BIR To Study P203-B Marcos Estate Taxes
Photo from Facebook shows members of the Marcos family

The Bureau of Internal Revenue (BIR) will study the P203 billion in supposed unpaid estate taxes of the Marcos family.

“We’ll make sure that all the actions we will take are in accordance with the law,” BIR Commissioner Romeo Lumagui Jr. told journalists on Tuesday, Dec. 13.

Records showed that in 1999, the Supreme Court (SC) ordered the heirs of the late president Ferdinand Marcos Sr. to pay P23 billion.

The amount has since ballooned to P203 billion due to penalties and surcharges, retired Supreme Court justice Antonio Carpio said.

The issue was raised multiple times before President Marcos won the presidency in May and even after he assumed the post.

While the Presidential Commission on Good Government, a government agency created primarily to recover the ill-gotten wealth of the Marcos family, has stated that the judgment of the tax case was final and executory, Marcos insists the case remains pending in court.

Marcos, co-administrator of his father’s estate, wants the tax case against his family reopened.
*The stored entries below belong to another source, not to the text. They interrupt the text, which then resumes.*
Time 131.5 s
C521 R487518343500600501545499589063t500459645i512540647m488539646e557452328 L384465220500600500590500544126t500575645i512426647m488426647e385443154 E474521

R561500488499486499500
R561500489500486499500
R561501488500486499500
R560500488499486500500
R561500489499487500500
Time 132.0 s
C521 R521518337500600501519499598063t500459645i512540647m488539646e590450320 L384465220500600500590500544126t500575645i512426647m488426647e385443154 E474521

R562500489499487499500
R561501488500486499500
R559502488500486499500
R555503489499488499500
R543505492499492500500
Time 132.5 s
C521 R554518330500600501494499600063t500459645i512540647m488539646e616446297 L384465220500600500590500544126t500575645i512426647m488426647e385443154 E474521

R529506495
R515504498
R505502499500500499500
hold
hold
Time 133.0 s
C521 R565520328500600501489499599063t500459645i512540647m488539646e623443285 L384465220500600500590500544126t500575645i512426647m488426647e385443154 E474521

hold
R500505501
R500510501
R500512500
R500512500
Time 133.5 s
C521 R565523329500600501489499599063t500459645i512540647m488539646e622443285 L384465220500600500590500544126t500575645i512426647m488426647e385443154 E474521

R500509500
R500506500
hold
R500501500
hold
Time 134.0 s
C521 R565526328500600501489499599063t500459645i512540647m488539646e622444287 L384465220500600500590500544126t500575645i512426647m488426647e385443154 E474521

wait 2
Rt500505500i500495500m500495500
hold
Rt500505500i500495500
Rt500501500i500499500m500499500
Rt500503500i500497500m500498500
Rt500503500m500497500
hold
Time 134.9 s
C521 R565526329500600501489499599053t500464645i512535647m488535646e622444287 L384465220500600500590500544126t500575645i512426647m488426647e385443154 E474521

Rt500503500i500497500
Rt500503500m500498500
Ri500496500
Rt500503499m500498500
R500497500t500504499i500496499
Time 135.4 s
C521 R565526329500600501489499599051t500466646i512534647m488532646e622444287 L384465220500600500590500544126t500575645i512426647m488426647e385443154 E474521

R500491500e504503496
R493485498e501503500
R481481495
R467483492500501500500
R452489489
He said they were not allowed to argue the case as they fled to the United States following an uprising that ousted their family from Malacañang.

‘Decisions may change’

Meanwhile, Chief Justice Alexander Gesmundo shed light on his previous statement that supposedly said it was possible for the P23-billion estate tax case against President Marcos’ family to be reopened.

Gesmundo said on Wednesday, Dec. 14, the statement he made in October, in which he stressed that some decisions of the SC can sometimes be changed, does not apply only to the Marcos tax case but to all decisions.

“Decisions of the court are always expected to be certain and predictable, but there will be instances that the doctrine may change,” he told Department of Justice reporters during the SC’s yearend presser.

“I wasn’t directly responding to the issue of the Marcos case. The premise here is that the decision of the court can change because while they are written in stone, you can change it but it will be hard. You must give valid, exceptional reasons for the judicial doctrine to be changed and it can happen,” he added.

During an iteration of Kapihan sa Manila Bay news forum last Oct. 26, Gesmundo was asked about the possibility of reopening the estate tax case as the President earlier explained that certain circumstances may prompt the SC to overturn a previous decision.